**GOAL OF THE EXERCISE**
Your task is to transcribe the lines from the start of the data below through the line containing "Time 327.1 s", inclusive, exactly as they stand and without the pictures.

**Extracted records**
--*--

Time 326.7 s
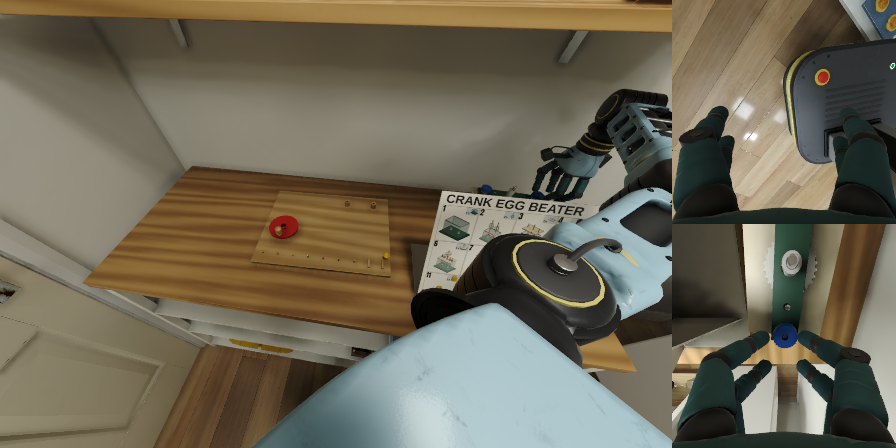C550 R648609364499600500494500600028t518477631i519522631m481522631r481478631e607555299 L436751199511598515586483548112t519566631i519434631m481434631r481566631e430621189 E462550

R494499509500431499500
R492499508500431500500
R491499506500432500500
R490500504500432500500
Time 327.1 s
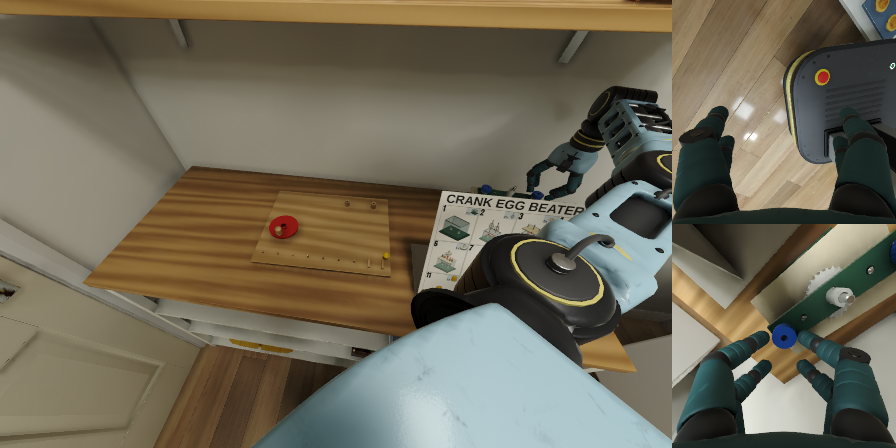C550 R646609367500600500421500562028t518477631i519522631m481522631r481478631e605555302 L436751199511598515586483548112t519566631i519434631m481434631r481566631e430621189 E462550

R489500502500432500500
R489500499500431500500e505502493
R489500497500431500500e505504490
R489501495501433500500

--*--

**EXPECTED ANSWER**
Time 326.7 s
C550 R648609364499600500494500600028t518477631i519522631m481522631r481478631e607555299 L436751199511598515586483548112t519566631i519434631m481434631r481566631e430621189 E462550

R494499509500431499500
R492499508500431500500
R491499506500432500500
R490500504500432500500
Time 327.1 s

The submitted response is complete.